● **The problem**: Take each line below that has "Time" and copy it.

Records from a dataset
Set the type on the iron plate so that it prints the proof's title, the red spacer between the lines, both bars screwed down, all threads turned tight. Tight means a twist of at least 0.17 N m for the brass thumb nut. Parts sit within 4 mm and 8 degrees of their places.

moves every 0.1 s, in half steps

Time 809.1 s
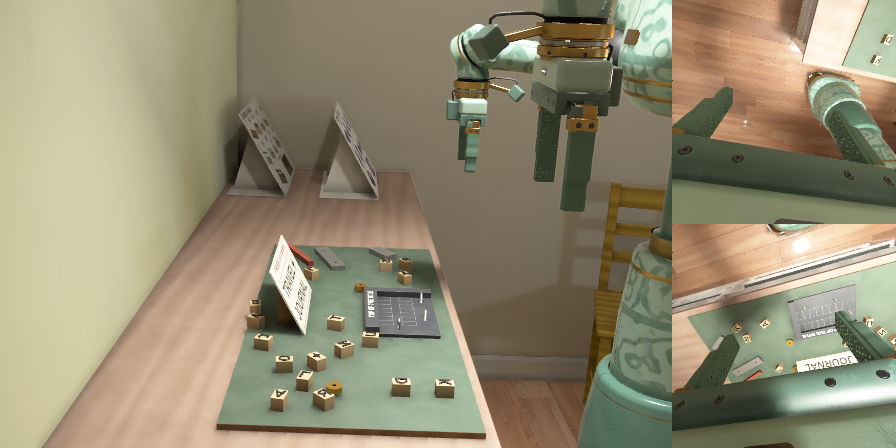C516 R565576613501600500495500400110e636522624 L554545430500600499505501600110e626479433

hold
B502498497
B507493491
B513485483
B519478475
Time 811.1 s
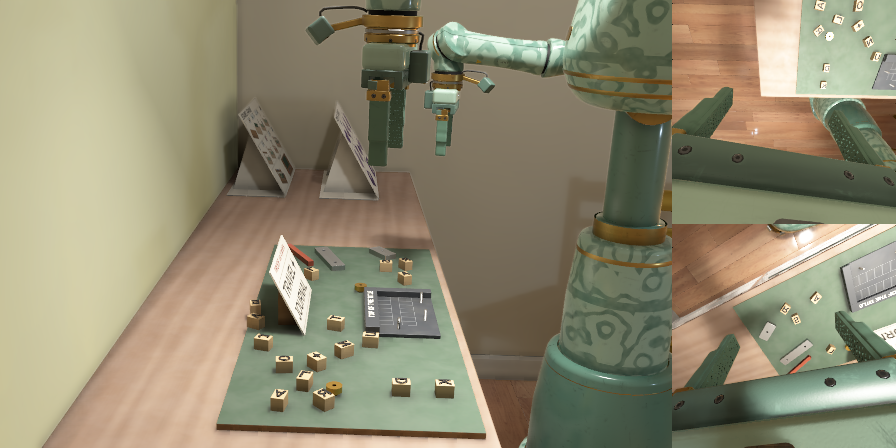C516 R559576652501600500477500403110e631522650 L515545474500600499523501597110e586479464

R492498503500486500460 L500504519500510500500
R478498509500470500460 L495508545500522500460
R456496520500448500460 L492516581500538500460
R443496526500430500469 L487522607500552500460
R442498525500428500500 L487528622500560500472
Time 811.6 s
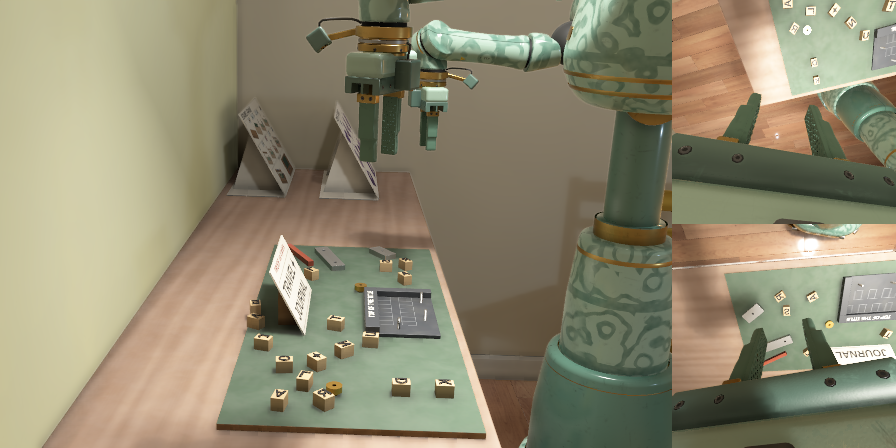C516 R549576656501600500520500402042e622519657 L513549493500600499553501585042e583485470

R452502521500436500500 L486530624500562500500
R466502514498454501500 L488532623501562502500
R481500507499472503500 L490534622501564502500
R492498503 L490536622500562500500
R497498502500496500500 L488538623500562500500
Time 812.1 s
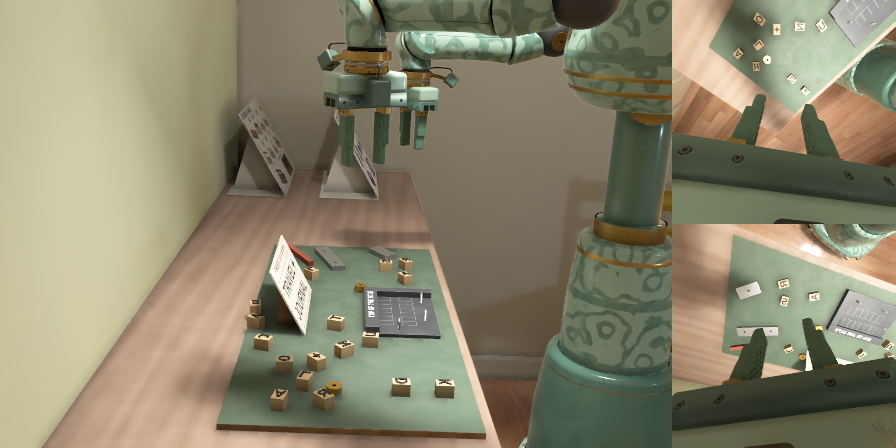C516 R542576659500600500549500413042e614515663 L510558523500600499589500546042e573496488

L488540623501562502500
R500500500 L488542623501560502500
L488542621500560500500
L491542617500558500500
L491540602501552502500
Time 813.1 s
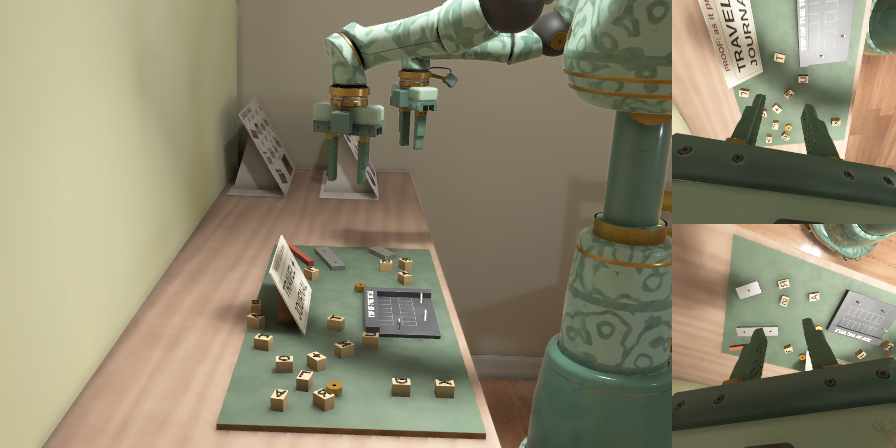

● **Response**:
Time 809.1 s
Time 811.1 s
Time 811.6 s
Time 812.1 s
Time 813.1 s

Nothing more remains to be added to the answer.